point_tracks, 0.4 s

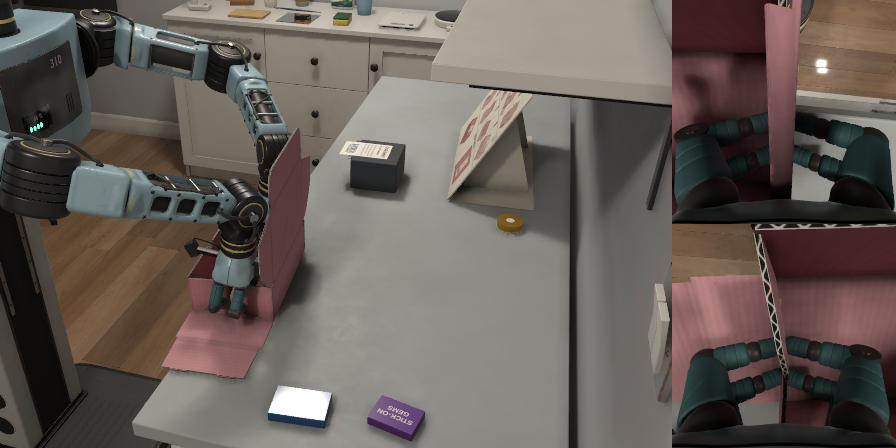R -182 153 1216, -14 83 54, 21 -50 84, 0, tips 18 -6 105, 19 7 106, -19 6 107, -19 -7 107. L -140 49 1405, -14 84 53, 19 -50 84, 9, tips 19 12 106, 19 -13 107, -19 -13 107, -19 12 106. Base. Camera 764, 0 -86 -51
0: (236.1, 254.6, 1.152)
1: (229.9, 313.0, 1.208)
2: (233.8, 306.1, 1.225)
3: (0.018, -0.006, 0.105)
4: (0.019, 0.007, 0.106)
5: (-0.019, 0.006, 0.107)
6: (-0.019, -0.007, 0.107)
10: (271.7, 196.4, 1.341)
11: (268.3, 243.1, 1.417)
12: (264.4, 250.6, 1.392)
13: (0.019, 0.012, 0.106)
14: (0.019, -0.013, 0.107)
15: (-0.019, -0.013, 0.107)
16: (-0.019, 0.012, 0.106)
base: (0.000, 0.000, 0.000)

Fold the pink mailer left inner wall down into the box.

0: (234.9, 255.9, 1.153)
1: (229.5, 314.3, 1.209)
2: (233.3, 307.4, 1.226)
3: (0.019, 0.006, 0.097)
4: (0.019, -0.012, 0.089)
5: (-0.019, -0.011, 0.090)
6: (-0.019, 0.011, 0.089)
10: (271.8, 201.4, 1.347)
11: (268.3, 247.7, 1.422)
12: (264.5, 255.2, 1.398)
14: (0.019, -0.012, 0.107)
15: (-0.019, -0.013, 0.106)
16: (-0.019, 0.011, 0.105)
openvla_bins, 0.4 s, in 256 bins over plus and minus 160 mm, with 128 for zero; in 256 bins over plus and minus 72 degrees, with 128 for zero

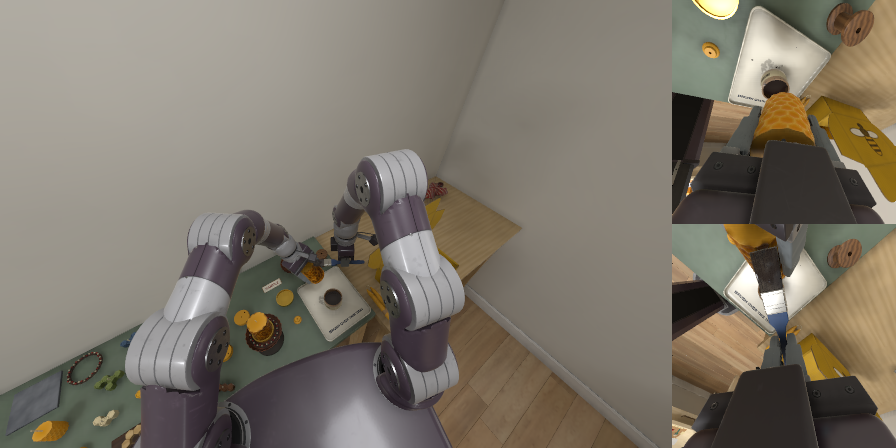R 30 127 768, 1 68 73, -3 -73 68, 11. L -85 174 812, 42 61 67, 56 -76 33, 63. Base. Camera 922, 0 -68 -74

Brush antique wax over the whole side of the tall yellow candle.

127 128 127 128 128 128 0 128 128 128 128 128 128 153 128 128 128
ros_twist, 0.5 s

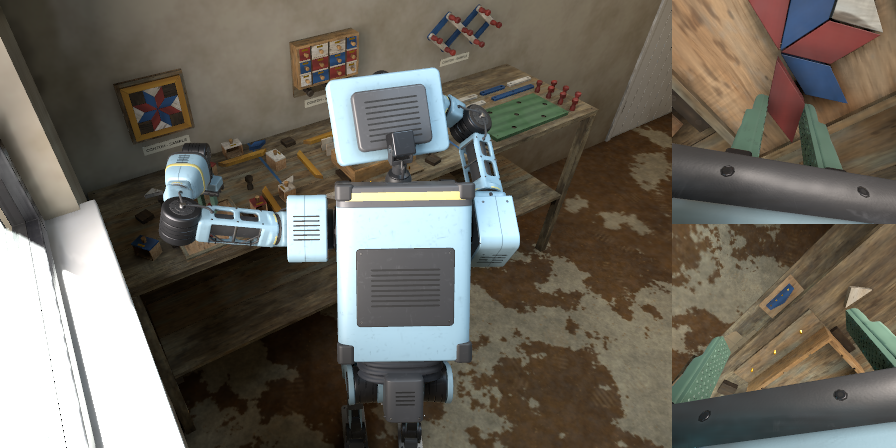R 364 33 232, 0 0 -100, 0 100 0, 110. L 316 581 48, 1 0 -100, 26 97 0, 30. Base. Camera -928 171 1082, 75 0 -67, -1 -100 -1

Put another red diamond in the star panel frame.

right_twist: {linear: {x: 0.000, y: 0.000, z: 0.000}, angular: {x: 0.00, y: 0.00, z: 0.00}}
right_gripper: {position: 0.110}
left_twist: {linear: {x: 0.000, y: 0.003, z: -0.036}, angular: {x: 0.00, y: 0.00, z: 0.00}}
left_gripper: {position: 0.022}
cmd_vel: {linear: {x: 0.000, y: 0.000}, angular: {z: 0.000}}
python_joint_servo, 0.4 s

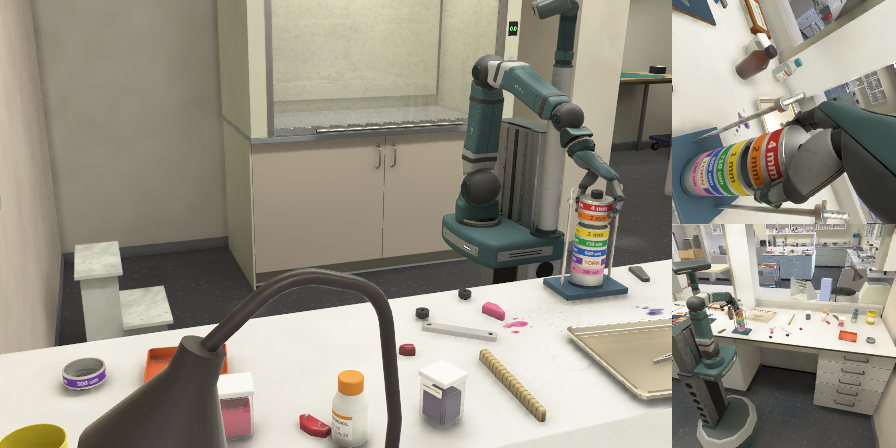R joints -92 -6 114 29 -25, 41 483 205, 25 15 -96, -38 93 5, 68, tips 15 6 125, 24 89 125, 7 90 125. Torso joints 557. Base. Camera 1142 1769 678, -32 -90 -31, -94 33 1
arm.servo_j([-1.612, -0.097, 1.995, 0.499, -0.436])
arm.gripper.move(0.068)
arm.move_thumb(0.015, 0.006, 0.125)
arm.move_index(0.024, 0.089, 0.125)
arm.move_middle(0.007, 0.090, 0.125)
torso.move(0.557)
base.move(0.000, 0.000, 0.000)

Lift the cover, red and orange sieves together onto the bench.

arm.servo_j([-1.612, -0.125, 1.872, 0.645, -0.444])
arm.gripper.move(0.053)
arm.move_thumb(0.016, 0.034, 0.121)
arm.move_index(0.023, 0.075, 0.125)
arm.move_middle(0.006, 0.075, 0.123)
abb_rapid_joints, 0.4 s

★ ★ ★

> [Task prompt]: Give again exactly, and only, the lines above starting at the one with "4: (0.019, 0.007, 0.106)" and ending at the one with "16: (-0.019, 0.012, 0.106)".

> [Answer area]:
4: (0.019, 0.007, 0.106)
5: (-0.019, 0.006, 0.107)
6: (-0.019, -0.007, 0.107)
10: (271.7, 196.4, 1.341)
11: (268.3, 243.1, 1.417)
12: (264.4, 250.6, 1.392)
13: (0.019, 0.012, 0.106)
14: (0.019, -0.013, 0.107)
15: (-0.019, -0.013, 0.107)
16: (-0.019, 0.012, 0.106)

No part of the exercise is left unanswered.